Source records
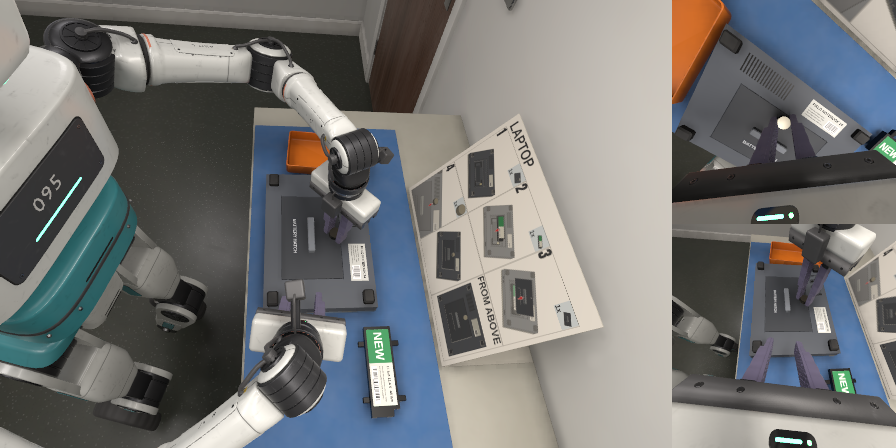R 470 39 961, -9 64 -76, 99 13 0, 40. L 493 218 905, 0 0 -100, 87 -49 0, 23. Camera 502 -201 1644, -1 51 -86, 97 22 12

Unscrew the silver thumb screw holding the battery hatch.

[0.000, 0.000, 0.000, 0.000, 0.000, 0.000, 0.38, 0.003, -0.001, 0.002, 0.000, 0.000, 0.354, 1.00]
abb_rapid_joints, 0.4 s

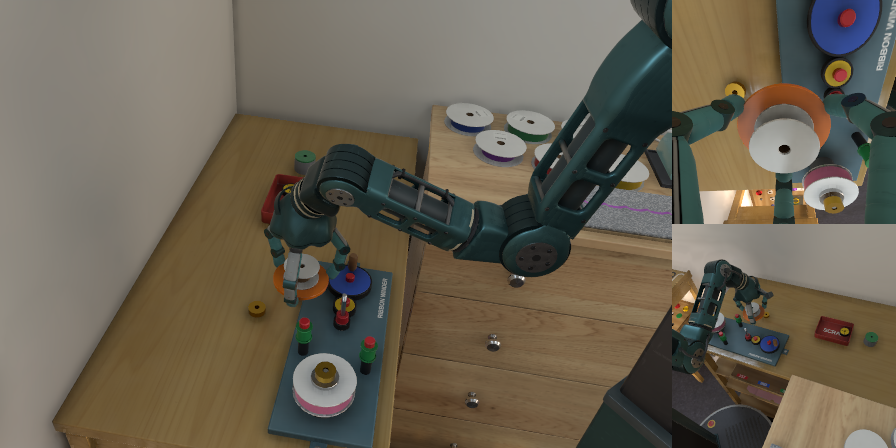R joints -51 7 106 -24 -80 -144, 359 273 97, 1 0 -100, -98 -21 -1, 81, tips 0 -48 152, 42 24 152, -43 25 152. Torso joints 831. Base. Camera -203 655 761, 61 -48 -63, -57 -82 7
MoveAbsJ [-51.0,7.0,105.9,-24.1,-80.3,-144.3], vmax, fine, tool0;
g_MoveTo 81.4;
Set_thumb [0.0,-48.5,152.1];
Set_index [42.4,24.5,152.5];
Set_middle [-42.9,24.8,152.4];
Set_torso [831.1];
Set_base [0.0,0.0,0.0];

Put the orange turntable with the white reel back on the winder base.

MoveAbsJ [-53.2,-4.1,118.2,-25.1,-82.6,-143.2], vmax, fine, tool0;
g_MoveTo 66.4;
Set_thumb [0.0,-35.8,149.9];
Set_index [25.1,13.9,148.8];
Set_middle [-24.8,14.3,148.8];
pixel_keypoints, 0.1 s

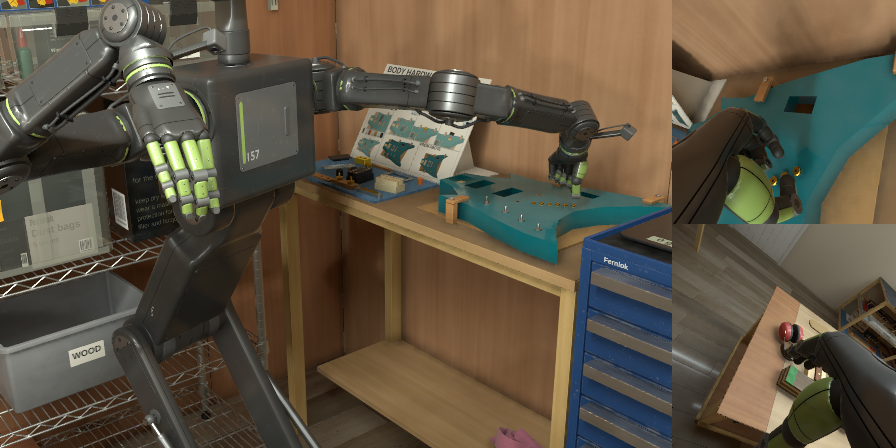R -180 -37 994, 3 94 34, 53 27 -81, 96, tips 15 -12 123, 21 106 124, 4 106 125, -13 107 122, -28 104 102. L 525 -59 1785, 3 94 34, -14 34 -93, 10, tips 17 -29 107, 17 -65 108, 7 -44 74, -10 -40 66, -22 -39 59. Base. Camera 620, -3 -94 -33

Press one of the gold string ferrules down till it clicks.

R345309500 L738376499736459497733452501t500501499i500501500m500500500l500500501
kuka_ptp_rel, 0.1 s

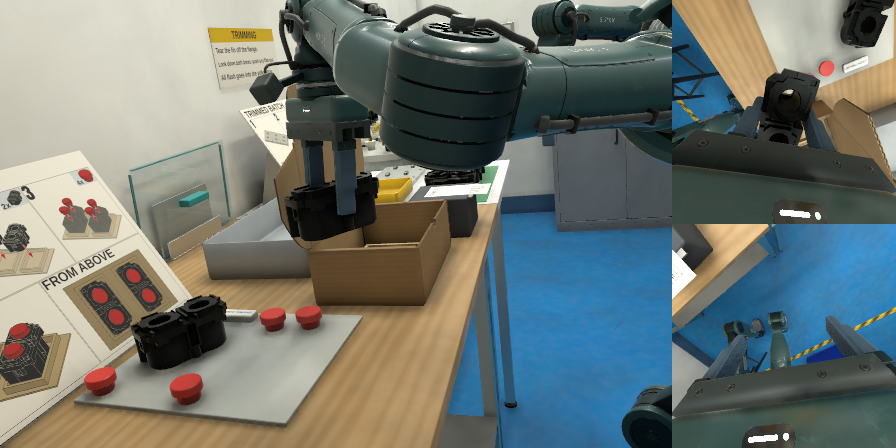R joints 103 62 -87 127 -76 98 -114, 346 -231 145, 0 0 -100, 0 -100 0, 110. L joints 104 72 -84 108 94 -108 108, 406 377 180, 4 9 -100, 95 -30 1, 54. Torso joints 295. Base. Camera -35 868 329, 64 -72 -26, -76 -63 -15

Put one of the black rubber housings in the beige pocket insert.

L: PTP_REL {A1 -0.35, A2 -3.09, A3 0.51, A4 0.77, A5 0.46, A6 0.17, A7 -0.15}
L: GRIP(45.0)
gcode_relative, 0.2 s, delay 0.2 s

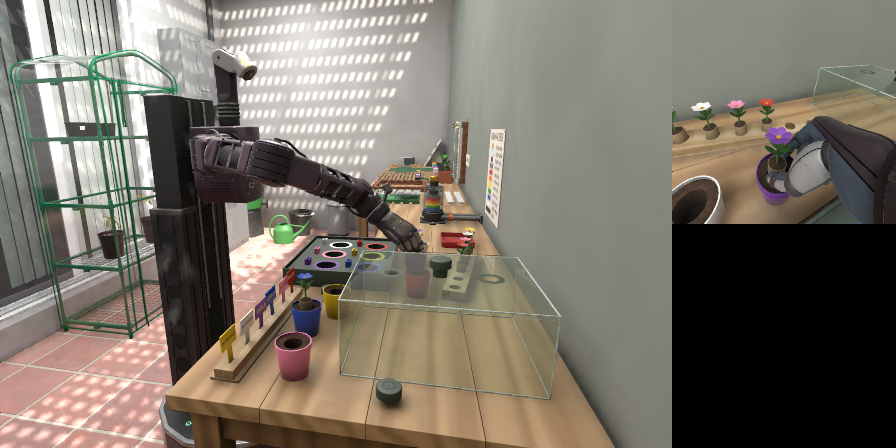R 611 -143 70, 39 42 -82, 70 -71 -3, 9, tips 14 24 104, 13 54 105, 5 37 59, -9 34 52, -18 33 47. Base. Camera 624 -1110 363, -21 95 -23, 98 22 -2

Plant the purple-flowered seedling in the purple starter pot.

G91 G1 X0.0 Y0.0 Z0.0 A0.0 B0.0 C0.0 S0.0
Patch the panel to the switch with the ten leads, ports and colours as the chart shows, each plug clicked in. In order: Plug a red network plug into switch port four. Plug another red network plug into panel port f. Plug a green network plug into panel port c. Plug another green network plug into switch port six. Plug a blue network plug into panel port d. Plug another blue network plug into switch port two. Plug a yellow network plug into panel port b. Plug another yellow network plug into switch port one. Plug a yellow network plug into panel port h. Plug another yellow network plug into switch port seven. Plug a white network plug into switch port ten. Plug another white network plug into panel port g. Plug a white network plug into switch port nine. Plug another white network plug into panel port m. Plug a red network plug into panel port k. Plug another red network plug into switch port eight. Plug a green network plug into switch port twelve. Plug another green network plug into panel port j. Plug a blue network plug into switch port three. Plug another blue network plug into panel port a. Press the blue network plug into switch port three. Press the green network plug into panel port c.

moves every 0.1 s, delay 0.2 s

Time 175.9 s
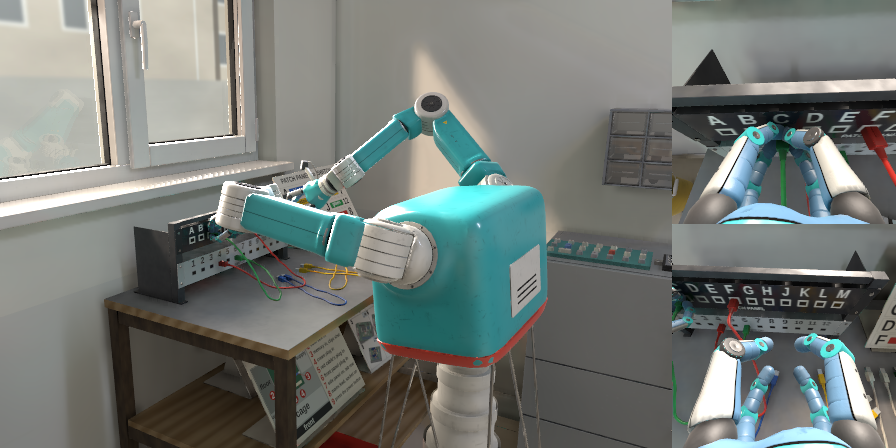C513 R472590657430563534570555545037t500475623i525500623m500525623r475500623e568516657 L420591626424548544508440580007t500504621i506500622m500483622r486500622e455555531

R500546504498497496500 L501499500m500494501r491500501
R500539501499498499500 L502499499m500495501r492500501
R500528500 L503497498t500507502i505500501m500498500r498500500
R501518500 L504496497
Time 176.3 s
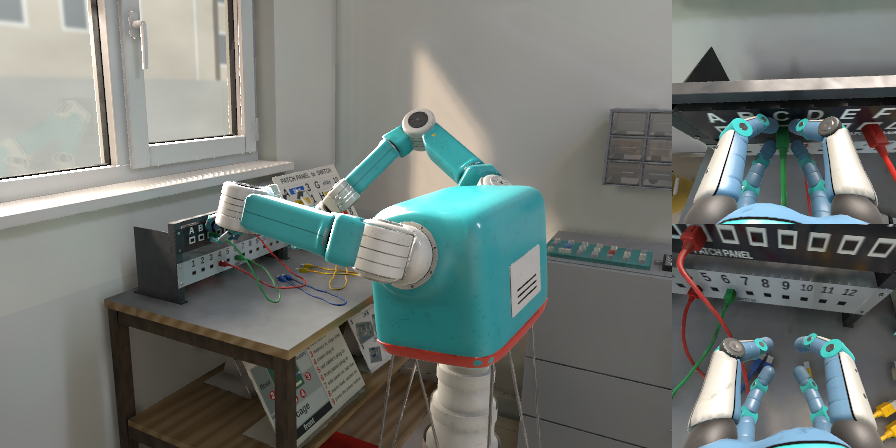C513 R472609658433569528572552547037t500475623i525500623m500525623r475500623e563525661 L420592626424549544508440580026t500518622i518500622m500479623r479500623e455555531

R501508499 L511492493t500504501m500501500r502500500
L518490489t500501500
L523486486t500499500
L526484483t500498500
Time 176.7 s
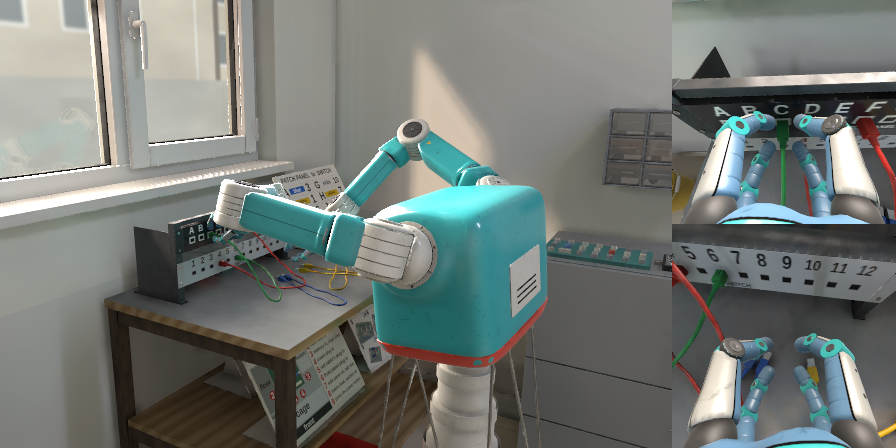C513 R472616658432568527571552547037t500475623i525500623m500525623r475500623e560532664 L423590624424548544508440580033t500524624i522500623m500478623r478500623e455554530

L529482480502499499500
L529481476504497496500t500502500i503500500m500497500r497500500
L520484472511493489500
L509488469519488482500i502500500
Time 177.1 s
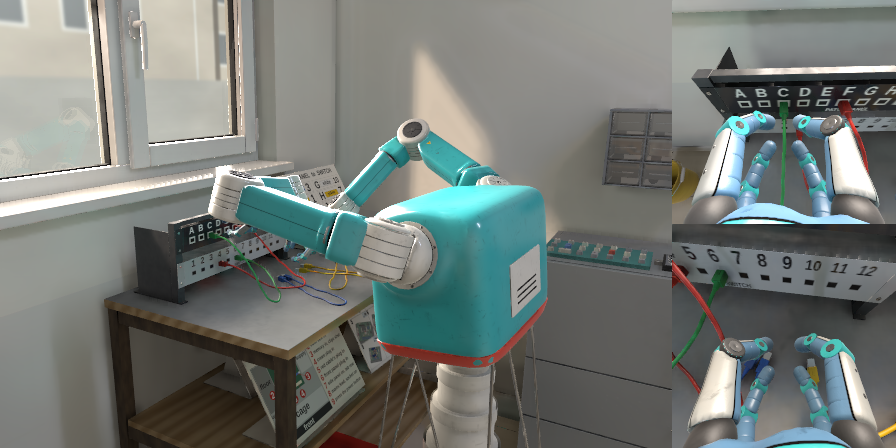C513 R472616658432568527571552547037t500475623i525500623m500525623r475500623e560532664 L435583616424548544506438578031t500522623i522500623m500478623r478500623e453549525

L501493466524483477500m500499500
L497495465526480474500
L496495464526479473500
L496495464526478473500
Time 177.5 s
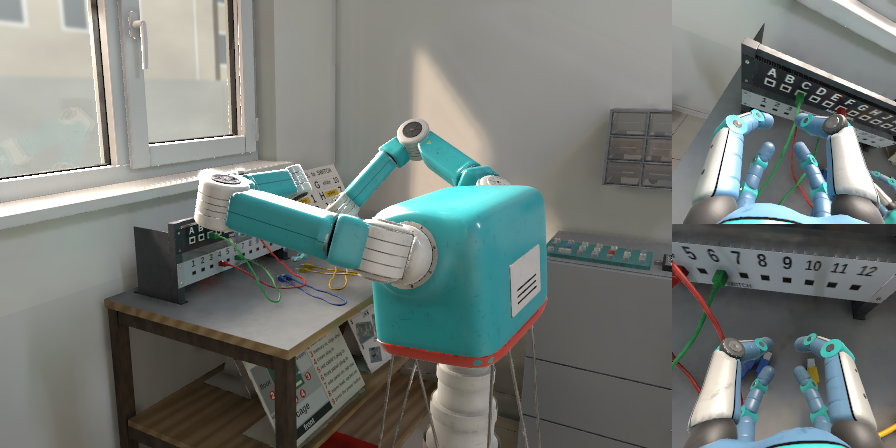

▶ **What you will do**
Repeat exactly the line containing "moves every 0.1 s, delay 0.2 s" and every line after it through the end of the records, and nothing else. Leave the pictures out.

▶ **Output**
moves every 0.1 s, delay 0.2 s

Time 175.9 s
C513 R472590657430563534570555545037t500475623i525500623m500525623r475500623e568516657 L420591626424548544508440580007t500504621i506500622m500483622r486500622e455555531

R500546504498497496500 L501499500m500494501r491500501
R500539501499498499500 L502499499m500495501r492500501
R500528500 L503497498t500507502i505500501m500498500r498500500
R501518500 L504496497
Time 176.3 s
C513 R472609658433569528572552547037t500475623i525500623m500525623r475500623e563525661 L420592626424549544508440580026t500518622i518500622m500479623r479500623e455555531

R501508499 L511492493t500504501m500501500r502500500
L518490489t500501500
L523486486t500499500
L526484483t500498500
Time 176.7 s
C513 R472616658432568527571552547037t500475623i525500623m500525623r475500623e560532664 L423590624424548544508440580033t500524624i522500623m500478623r478500623e455554530

L529482480502499499500
L529481476504497496500t500502500i503500500m500497500r497500500
L520484472511493489500
L509488469519488482500i502500500
Time 177.1 s
C513 R472616658432568527571552547037t500475623i525500623m500525623r475500623e560532664 L435583616424548544506438578031t500522623i522500623m500478623r478500623e453549525

L501493466524483477500m500499500
L497495465526480474500
L496495464526479473500
L496495464526478473500
Time 177.5 s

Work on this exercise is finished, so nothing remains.